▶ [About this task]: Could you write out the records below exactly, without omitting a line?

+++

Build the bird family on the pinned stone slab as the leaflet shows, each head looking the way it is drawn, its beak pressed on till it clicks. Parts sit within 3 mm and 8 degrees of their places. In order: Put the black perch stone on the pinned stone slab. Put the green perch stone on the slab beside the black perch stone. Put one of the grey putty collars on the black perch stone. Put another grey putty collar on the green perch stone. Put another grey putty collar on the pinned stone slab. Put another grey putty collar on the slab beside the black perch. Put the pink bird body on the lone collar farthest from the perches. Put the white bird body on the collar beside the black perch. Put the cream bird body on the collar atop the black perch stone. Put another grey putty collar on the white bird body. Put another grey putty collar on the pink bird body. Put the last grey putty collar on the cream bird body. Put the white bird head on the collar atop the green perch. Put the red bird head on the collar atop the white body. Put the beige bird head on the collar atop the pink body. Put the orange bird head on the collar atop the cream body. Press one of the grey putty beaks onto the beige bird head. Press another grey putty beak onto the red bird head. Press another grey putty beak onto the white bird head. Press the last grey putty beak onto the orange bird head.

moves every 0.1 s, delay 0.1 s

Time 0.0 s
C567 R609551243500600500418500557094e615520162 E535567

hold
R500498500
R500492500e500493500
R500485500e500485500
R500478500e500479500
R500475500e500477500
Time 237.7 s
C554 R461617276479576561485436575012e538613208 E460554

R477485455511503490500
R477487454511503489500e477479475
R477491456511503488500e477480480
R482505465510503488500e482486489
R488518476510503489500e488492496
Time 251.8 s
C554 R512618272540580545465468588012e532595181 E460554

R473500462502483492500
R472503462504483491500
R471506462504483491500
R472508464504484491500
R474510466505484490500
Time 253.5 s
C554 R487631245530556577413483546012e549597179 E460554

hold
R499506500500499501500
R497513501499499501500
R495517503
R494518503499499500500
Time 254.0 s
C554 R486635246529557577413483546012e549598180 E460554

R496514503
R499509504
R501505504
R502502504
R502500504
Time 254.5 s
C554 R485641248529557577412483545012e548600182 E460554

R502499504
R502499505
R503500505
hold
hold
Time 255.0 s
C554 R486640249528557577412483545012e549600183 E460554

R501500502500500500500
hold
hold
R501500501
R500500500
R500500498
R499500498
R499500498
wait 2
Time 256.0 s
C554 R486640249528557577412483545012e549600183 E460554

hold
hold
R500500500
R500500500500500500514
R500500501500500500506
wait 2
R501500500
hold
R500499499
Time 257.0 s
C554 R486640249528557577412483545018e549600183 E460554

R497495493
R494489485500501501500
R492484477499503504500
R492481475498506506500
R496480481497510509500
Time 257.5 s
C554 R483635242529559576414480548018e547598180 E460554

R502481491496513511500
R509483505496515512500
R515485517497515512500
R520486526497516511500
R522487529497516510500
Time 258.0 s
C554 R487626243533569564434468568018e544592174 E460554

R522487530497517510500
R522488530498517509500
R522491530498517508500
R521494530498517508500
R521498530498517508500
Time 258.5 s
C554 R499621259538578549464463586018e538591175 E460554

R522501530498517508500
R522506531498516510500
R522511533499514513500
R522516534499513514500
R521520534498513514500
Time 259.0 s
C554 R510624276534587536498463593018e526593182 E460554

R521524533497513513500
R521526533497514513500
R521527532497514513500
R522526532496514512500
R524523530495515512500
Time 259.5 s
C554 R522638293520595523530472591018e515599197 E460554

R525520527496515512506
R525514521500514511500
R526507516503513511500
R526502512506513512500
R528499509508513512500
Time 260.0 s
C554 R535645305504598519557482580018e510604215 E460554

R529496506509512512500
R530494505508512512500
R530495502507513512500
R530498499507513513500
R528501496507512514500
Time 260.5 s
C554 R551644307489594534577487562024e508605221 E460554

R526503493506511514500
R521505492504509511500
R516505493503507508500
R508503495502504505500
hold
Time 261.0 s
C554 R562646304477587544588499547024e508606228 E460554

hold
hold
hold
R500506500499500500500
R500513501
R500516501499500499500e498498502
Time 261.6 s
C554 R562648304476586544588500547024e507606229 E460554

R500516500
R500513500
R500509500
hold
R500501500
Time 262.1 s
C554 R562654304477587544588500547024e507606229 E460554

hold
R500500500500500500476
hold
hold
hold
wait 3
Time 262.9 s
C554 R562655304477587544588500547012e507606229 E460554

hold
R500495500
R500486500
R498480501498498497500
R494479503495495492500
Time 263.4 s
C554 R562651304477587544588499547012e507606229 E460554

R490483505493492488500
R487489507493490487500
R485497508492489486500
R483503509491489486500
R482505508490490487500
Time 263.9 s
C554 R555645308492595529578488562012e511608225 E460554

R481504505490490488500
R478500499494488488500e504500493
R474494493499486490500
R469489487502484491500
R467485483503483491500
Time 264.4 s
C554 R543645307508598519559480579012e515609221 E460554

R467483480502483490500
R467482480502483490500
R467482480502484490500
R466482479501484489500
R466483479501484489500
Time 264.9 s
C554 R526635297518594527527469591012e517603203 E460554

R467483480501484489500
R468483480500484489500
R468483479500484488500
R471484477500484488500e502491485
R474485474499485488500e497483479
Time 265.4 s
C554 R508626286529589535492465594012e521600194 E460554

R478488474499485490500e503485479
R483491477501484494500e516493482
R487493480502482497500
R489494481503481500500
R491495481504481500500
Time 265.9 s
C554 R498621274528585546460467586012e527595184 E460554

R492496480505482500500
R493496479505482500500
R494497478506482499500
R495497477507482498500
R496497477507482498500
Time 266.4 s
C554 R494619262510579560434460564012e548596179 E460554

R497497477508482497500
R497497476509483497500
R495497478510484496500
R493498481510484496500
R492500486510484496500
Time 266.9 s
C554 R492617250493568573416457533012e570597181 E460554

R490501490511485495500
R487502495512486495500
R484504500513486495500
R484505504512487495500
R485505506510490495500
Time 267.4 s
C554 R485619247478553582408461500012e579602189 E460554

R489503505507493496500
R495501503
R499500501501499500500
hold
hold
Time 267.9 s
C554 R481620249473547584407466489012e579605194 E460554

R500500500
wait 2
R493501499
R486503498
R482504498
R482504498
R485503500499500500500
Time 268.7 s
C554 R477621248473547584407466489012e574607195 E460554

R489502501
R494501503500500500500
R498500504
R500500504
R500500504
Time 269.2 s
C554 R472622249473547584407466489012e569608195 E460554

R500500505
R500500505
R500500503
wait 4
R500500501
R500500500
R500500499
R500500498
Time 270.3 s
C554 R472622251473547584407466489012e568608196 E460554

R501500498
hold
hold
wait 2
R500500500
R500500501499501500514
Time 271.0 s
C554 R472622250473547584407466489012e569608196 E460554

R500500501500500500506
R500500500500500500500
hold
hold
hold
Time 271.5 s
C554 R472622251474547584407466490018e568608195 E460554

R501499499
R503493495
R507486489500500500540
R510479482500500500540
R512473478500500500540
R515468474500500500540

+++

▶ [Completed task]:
Build the bird family on the pinned stone slab as the leaflet shows, each head looking the way it is drawn, its beak pressed on till it clicks. Parts sit within 3 mm and 8 degrees of their places. In order: Put the black perch stone on the pinned stone slab. Put the green perch stone on the slab beside the black perch stone. Put one of the grey putty collars on the black perch stone. Put another grey putty collar on the green perch stone. Put another grey putty collar on the pinned stone slab. Put another grey putty collar on the slab beside the black perch. Put the pink bird body on the lone collar farthest from the perches. Put the white bird body on the collar beside the black perch. Put the cream bird body on the collar atop the black perch stone. Put another grey putty collar on the white bird body. Put another grey putty collar on the pink bird body. Put the last grey putty collar on the cream bird body. Put the white bird head on the collar atop the green perch. Put the red bird head on the collar atop the white body. Put the beige bird head on the collar atop the pink body. Put the orange bird head on the collar atop the cream body. Press one of the grey putty beaks onto the beige bird head. Press another grey putty beak onto the red bird head. Press another grey putty beak onto the white bird head. Press the last grey putty beak onto the orange bird head.

moves every 0.1 s, delay 0.1 s

Time 0.0 s
C567 R609551243500600500418500557094e615520162 E535567

hold
R500498500
R500492500e500493500
R500485500e500485500
R500478500e500479500
R500475500e500477500
Time 237.7 s
C554 R461617276479576561485436575012e538613208 E460554

R477485455511503490500
R477487454511503489500e477479475
R477491456511503488500e477480480
R482505465510503488500e482486489
R488518476510503489500e488492496
Time 251.8 s
C554 R512618272540580545465468588012e532595181 E460554

R473500462502483492500
R472503462504483491500
R471506462504483491500
R472508464504484491500
R474510466505484490500
Time 253.5 s
C554 R487631245530556577413483546012e549597179 E460554

hold
R499506500500499501500
R497513501499499501500
R495517503
R494518503499499500500
Time 254.0 s
C554 R486635246529557577413483546012e549598180 E460554

R496514503
R499509504
R501505504
R502502504
R502500504
Time 254.5 s
C554 R485641248529557577412483545012e548600182 E460554

R502499504
R502499505
R503500505
hold
hold
Time 255.0 s
C554 R486640249528557577412483545012e549600183 E460554

R501500502500500500500
hold
hold
R501500501
R500500500
R500500498
R499500498
R499500498
wait 2
Time 256.0 s
C554 R486640249528557577412483545012e549600183 E460554

hold
hold
R500500500
R500500500500500500514
R500500501500500500506
wait 2
R501500500
hold
R500499499
Time 257.0 s
C554 R486640249528557577412483545018e549600183 E460554

R497495493
R494489485500501501500
R492484477499503504500
R492481475498506506500
R496480481497510509500
Time 257.5 s
C554 R483635242529559576414480548018e547598180 E460554

R502481491496513511500
R509483505496515512500
R515485517497515512500
R520486526497516511500
R522487529497516510500
Time 258.0 s
C554 R487626243533569564434468568018e544592174 E460554

R522487530497517510500
R522488530498517509500
R522491530498517508500
R521494530498517508500
R521498530498517508500
Time 258.5 s
C554 R499621259538578549464463586018e538591175 E460554

R522501530498517508500
R522506531498516510500
R522511533499514513500
R522516534499513514500
R521520534498513514500
Time 259.0 s
C554 R510624276534587536498463593018e526593182 E460554

R521524533497513513500
R521526533497514513500
R521527532497514513500
R522526532496514512500
R524523530495515512500
Time 259.5 s
C554 R522638293520595523530472591018e515599197 E460554

R525520527496515512506
R525514521500514511500
R526507516503513511500
R526502512506513512500
R528499509508513512500
Time 260.0 s
C554 R535645305504598519557482580018e510604215 E460554

R529496506509512512500
R530494505508512512500
R530495502507513512500
R530498499507513513500
R528501496507512514500
Time 260.5 s
C554 R551644307489594534577487562024e508605221 E460554

R526503493506511514500
R521505492504509511500
R516505493503507508500
R508503495502504505500
hold
Time 261.0 s
C554 R562646304477587544588499547024e508606228 E460554

hold
hold
hold
R500506500499500500500
R500513501
R500516501499500499500e498498502
Time 261.6 s
C554 R562648304476586544588500547024e507606229 E460554

R500516500
R500513500
R500509500
hold
R500501500
Time 262.1 s
C554 R562654304477587544588500547024e507606229 E460554

hold
R500500500500500500476
hold
hold
hold
wait 3
Time 262.9 s
C554 R562655304477587544588500547012e507606229 E460554

hold
R500495500
R500486500
R498480501498498497500
R494479503495495492500
Time 263.4 s
C554 R562651304477587544588499547012e507606229 E460554

R490483505493492488500
R487489507493490487500
R485497508492489486500
R483503509491489486500
R482505508490490487500
Time 263.9 s
C554 R555645308492595529578488562012e511608225 E460554

R481504505490490488500
R478500499494488488500e504500493
R474494493499486490500
R469489487502484491500
R467485483503483491500
Time 264.4 s
C554 R543645307508598519559480579012e515609221 E460554

R467483480502483490500
R467482480502483490500
R467482480502484490500
R466482479501484489500
R466483479501484489500
Time 264.9 s
C554 R526635297518594527527469591012e517603203 E460554

R467483480501484489500
R468483480500484489500
R468483479500484488500
R471484477500484488500e502491485
R474485474499485488500e497483479
Time 265.4 s
C554 R508626286529589535492465594012e521600194 E460554

R478488474499485490500e503485479
R483491477501484494500e516493482
R487493480502482497500
R489494481503481500500
R491495481504481500500
Time 265.9 s
C554 R498621274528585546460467586012e527595184 E460554

R492496480505482500500
R493496479505482500500
R494497478506482499500
R495497477507482498500
R496497477507482498500
Time 266.4 s
C554 R494619262510579560434460564012e548596179 E460554

R497497477508482497500
R497497476509483497500
R495497478510484496500
R493498481510484496500
R492500486510484496500
Time 266.9 s
C554 R492617250493568573416457533012e570597181 E460554

R490501490511485495500
R487502495512486495500
R484504500513486495500
R484505504512487495500
R485505506510490495500
Time 267.4 s
C554 R485619247478553582408461500012e579602189 E460554

R489503505507493496500
R495501503
R499500501501499500500
hold
hold
Time 267.9 s
C554 R481620249473547584407466489012e579605194 E460554

R500500500
wait 2
R493501499
R486503498
R482504498
R482504498
R485503500499500500500
Time 268.7 s
C554 R477621248473547584407466489012e574607195 E460554

R489502501
R494501503500500500500
R498500504
R500500504
R500500504
Time 269.2 s
C554 R472622249473547584407466489012e569608195 E460554

R500500505
R500500505
R500500503
wait 4
R500500501
R500500500
R500500499
R500500498
Time 270.3 s
C554 R472622251473547584407466489012e568608196 E460554

R501500498
hold
hold
wait 2
R500500500
R500500501499501500514
Time 271.0 s
C554 R472622250473547584407466489012e569608196 E460554

R500500501500500500506
R500500500500500500500
hold
hold
hold
Time 271.5 s
C554 R472622251474547584407466490018e568608195 E460554

R501499499
R503493495
R507486489500500500540
R510479482500500500540
R512473478500500500540
R515468474500500500540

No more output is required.